Scatterplot of calculated versus measured TDG (%) for the optimum developed models during the validation phase: USGS 453630122021400

Table 4 reports the results of the proposed models for TDG prediction at USGS 453845121562000 station. The overall accuracy of the best models compared with the measured TDG was discussed hereafter. It can be seen from Table 4 that the 5H-RSM1 model has both the highest R, NSE, and d values (R = 0.911, NSE = 0.829, d = 0.952) and the lowest error measures (RMSE = 2.263 and MAE = 1.751). The 5H-RSM1 model is more accurate compared with the other models, is considerably higher than the M5TRee1, and it slightly improved the accuracy of 4H-RSM1, 3H-RSM1, LSSVM1, and MARS1. The 5H-RSM1 model reduced the MAE and RMSE measurements of the M5TRee1 with a percentage reduction of 34.54% and 16.70%, respectively. In addition, the values of R, NSE, and d of the M5TRee1 were promoted by 9.7%, 22.9%, and 5.4%, respectively, while for the 3H-RSM1 and 4H-RSM1, the values of RMSE, MAE, R, NSE, and d did not show considerable differences. MARS1 model predictions are slightly more accurate than those from LSSVM1 in terms of the all five statistical indices. Utilizing the MARS1 model resulted in a reduction of RMSE and MAE of about 2% and 3%, respectively, compared with the LSSVM1. Table 4 indicates that, on the average, the results from the two input combinations (combinations 2 and 3) differ by only a few. Table 4 highlights a better performance of the MARS3 having input variables SFD, DIS, and BP, with respect to all statistical indices. For instance, MARS3 has RMSE, MAE, R, NSE, and d of 2.398, 1.865, 0.899, 0.808, and 0.944, respectively, slightly superior to the values provided by the LSSVM3, 5H-RSM3, 4H-RSM3, and 3H-RSM3 and significantly better than the M5TRee3. Contrary to the two previous stations, the lowest accuracy was obtained by the models using combination 4, with SFD, BP, and TE. Overall, except the models using all the four input variables, for which the best accuracy was obtained, the models with three input variables provided relatively similar accuracy with low differences. Figure 4 shows the scatterplot of measured and predicted TDG, for the six best models. Here also the less scattered estimates of the 5H-RSM1 model can be clearly seen especially for the peak TDG values compared with other models. This confirms the lower RMSE values (see Table 4) of this model than the alternative models.

Fig. 4

Scatterplot of calculated versus measured TDG (%) for the optimum developed models during the validation phase: USGS 453845121562000

Table 5 summarizes the results of applied models in terms of statistical indices at USGS453845121564001. Clearly, the results suggest that the 5H-RSM1 model consistently outperforms the other models and produces high accuracies in terms of R, NSE, d, RMSE, and MAE; however, the results also show that the 5H-RSM1 and 4H-RSM1 give similar accuracy regarding all the statistical indices.
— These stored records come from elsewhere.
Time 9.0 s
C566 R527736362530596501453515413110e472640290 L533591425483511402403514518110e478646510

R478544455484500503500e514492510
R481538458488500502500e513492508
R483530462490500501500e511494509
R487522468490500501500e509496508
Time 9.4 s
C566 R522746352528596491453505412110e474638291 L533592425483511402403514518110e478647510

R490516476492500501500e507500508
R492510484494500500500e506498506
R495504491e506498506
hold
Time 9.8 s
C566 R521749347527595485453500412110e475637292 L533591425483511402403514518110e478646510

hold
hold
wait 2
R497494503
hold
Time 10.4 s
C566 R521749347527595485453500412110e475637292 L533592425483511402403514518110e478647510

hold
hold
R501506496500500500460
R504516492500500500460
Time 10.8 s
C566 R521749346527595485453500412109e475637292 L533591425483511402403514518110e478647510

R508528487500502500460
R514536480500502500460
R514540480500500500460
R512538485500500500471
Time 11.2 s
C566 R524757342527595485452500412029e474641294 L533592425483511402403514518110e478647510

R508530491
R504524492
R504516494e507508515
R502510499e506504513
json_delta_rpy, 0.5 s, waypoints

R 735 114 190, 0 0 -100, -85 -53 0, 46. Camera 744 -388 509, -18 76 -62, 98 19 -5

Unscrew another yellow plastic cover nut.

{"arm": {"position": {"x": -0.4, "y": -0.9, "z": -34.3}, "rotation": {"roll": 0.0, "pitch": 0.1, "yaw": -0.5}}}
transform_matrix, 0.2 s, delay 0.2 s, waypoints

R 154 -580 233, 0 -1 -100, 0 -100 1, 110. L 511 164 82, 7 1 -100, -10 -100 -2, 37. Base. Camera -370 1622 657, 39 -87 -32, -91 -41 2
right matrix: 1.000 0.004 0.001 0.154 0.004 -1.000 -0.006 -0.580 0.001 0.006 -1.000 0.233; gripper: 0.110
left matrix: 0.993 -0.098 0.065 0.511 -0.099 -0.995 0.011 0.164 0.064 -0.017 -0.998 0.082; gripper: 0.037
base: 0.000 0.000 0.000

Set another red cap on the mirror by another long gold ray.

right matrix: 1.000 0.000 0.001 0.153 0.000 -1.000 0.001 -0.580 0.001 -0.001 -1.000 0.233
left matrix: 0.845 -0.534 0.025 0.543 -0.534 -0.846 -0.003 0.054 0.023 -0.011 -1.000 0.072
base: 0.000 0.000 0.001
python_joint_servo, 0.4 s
In addition, the difference among the 3H-RSM1, LSSVM1, and MARS1 models are marginal. MARS1 had the second best accuracy, and LSSVM1 performed less than the MARS1 and better than the M5TRee1. Similarly, poor accuracy was obtained using M5TRee1 compared with that obtained using all developed models. The M5TRee1 model yielded the substantially lowest R, NSE, and d and the highest RMSE and MAE. Using three input variables, the best accuracy was obtained using 5H-RSM2 with SFD, DIS, and TE as input variables. However, the RMSE and MAE differences between the proposed models are small when the SFD, DIS, and BP are included as predictor variables suggesting that the relationships between TDG and those predictor variables can be captured equally by all models, and none of them was capable to provide an accuracy improvement. Comparison of first and second input combinations reveals that including BP variable in inputs considerably increases the models’ accuracies in estimating TDG even though there is a very low correlation between BP and TDG as seen from Table 1. This is also valid for the other three stations. This indicates that there might be nonlinear relationship between the BP and TDG variables. Figure 5 shows the scatterplot of measured and calculated TDG using the best models. The figure clearly shows the superiority of the 5H-RSM1.

Fig. 5

Scatterplot of calculated versus measured TDG (%) for the optimum developed models during the validation phase: USGS 453845121564001

Conclusions

The investigation presented in this paper has demonstrated the potential of data-driven models to accurately predict an important variable at dam’s reservoirs: total dissolved gas (TDG) concentration. The estimation of TDG was made possible through the exploitation of large data base freely available and contains several easily measured variables. Providing such kind of models can be of great interest, compared with the physical and numerical models which require a large number of variables to be calibrated. Four models were developed and compared, three well known and widely reported in the literature as a powerful tool for solving several environmental problems (LSSVM, MARS, and M5Tree) and one new model (RSM) presented for the first time as a powerful tool. While the demonstration of the usefulness and robustness of the proposed approaches is based on data collected at four USGS stations, the generalization of the methods is relatively straightforward, in the light of all data-driven models. Several conclusions can be drawn at the closing of this investigation. Firstly, among the proposed four models, M5Tree models had the lowest accuracy at the four stations, and this leads us to conclude that M5Tree was unable to provide high and precise accuracy for modeling TDG concentration. Secondly, LSSVM and MARS models provided relatively similar accuracy with slightly and marginal difference. Finally, high-order response surface method (5H-RSM) using all the four input variables successfully built the relationship between TDG concentration and the selected predictors. The high-order RSM provides the high correlation terms based on the polynomial functions while the coefficient vector is increased by increasing the polynomial term basis high-order consideration. According to these reasons, applying the high-order correlation of basis input data may improve the accuracy prediction of nonlinear problems compared with original RSM. However, the H-RSM needs more data point for training a nonlinear model due to the increasing number of coefficients, which could provide a useful method with high flexibility for both accuracy and efficiency. However, it can be applied for modeling the problems with smaller input variables with larger training database. Furthermore, it was demonstrated that the performance of the 5H-RSM was only slightly decreased when the model included fewer input variables.